Supporters of the Independiente Santa Fe and Atlético Nacional teams collide inside the Nemesio Camacho El Campín stadium during its reopening to the public after being closed by the covid-19 pandemic. DANIEL GARZON / AFP
There was no party. The expected return of the public to the stadiums in Colombia after more than a year of restrictions due to the pandemic was overshadowed this Tuesday by the violence unleashed by the so-called 'barrabravas' both in the stands and on the lawn of the El Campín stadium de Bogotá, during the match between Santa Fe and Nacional de Medellín, one of the most traditional matches in local football.
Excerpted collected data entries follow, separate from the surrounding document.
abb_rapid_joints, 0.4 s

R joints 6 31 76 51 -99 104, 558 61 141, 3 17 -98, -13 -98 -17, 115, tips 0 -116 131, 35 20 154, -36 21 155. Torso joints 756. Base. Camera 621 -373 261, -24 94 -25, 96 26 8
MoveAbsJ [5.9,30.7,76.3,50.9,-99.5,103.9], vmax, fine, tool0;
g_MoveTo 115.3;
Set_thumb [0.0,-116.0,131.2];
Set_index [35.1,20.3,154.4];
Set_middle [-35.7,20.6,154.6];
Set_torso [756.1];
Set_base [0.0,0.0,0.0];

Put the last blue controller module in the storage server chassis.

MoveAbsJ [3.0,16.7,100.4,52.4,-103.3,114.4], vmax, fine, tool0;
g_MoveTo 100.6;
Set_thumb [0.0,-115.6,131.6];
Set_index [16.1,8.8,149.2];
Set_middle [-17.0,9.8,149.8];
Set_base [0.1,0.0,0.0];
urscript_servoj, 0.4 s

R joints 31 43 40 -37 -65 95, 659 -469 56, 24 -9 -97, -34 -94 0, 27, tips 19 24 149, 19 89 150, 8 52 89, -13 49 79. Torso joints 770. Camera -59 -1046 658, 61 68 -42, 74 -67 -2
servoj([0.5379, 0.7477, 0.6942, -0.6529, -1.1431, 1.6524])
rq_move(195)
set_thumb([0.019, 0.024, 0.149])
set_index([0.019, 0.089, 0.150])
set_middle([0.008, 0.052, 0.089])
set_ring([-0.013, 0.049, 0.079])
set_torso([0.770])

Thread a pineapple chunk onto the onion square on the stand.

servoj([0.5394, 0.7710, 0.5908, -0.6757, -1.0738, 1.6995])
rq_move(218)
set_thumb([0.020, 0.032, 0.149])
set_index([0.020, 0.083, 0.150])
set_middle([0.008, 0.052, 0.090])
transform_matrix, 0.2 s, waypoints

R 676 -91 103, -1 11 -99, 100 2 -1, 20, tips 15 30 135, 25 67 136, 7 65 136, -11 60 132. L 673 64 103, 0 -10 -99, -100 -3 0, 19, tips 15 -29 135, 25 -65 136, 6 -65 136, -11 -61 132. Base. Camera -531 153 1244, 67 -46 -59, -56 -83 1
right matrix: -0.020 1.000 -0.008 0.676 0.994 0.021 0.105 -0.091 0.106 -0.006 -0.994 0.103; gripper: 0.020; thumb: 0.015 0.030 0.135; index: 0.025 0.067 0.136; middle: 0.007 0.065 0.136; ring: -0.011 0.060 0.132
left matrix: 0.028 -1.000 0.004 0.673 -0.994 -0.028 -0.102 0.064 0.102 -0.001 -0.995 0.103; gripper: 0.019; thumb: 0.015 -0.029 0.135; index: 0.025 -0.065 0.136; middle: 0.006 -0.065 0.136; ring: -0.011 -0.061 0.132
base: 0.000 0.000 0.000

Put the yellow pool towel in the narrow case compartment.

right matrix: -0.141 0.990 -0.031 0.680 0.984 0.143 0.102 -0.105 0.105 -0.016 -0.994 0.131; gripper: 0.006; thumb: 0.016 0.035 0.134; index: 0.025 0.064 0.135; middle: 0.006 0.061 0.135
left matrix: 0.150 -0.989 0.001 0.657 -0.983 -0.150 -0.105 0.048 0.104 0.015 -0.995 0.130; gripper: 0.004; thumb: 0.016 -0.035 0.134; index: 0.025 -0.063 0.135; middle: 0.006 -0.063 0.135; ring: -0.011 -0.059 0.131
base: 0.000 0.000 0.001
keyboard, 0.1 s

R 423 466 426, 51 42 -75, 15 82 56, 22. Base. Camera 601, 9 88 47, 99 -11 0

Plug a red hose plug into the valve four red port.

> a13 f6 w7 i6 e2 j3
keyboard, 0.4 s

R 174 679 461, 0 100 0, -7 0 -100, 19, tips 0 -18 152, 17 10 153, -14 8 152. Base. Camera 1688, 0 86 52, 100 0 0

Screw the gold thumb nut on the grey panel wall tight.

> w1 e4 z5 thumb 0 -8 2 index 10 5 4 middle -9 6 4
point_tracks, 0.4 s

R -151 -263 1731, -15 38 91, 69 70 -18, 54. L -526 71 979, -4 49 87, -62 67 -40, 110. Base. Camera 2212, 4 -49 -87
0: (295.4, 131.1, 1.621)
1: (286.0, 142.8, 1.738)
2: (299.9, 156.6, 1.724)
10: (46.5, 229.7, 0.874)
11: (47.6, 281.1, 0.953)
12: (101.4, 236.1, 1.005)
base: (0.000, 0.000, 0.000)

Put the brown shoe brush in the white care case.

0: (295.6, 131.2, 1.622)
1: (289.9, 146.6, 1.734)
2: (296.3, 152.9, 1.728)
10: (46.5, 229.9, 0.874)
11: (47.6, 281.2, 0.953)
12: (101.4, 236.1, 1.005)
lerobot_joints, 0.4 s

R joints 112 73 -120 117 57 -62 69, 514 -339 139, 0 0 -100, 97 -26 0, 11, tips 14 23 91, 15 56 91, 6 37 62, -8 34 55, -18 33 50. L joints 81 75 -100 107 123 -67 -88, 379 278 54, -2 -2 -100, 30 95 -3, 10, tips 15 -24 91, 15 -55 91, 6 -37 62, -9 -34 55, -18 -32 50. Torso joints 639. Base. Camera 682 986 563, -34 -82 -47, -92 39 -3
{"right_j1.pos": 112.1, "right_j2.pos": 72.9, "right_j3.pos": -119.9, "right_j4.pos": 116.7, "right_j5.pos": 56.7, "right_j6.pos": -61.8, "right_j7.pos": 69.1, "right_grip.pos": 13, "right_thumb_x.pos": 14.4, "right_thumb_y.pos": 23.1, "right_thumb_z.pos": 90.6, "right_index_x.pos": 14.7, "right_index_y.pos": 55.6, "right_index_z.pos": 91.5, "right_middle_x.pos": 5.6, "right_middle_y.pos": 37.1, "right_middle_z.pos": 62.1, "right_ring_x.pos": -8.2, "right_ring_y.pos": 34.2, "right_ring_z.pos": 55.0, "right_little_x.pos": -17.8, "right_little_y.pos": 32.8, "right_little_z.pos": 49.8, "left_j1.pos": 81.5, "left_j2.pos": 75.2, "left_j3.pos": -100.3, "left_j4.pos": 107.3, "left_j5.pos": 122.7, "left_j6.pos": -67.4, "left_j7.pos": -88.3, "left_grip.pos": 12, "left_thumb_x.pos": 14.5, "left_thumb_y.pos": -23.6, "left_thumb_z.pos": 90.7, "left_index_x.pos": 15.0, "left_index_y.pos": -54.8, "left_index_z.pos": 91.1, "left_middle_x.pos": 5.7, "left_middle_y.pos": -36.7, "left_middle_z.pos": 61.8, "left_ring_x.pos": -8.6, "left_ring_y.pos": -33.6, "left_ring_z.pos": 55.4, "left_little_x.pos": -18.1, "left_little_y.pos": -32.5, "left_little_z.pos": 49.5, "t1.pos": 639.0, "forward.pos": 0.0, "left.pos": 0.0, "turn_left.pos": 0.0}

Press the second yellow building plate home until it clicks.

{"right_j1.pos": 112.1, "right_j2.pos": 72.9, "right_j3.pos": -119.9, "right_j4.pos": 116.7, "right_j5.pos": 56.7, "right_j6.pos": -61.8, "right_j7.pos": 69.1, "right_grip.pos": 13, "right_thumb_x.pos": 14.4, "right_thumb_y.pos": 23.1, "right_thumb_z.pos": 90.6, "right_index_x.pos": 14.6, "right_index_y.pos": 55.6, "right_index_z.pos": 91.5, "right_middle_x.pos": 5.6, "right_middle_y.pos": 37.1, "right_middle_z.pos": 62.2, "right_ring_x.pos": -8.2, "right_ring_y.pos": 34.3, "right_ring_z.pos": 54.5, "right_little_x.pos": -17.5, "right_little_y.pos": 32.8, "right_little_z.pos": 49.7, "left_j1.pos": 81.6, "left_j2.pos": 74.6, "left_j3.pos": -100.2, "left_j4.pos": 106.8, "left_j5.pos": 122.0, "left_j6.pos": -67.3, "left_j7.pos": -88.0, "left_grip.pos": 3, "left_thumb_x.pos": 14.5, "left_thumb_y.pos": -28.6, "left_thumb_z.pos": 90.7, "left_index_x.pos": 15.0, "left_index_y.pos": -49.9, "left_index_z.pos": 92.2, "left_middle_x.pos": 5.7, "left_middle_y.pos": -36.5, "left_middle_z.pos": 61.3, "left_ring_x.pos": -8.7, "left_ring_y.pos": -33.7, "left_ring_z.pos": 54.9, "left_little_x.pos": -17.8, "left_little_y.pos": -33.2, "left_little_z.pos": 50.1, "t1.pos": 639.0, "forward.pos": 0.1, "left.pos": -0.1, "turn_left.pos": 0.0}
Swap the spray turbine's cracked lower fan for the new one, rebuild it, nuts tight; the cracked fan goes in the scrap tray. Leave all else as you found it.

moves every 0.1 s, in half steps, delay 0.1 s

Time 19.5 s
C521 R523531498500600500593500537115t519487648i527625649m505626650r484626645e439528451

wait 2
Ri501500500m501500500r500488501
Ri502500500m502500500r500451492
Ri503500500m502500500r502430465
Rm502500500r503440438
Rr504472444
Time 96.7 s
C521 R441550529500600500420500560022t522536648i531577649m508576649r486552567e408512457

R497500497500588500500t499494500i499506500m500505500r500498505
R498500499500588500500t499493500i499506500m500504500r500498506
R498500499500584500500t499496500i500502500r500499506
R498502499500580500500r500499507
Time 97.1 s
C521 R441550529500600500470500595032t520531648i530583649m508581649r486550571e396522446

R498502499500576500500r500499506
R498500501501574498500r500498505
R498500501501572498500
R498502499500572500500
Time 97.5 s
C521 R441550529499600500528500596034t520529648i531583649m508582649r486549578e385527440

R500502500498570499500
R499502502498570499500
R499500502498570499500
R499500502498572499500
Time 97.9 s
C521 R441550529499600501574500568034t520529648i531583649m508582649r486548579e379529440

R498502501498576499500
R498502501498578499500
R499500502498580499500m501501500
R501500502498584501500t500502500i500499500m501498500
It was the first match with fans in more than 500 days for the club from the capital.
At the end of the first half, which ended in a goalless draw, the fans of both teams clashed and invaded the pitch.
The police took long minutes to control the situation and reported in a preliminary balance two serious injuries, one of them with head trauma.
The unrest delayed the start of the second half of the match for about an hour, which ended with a 1-0 victory for the visitors.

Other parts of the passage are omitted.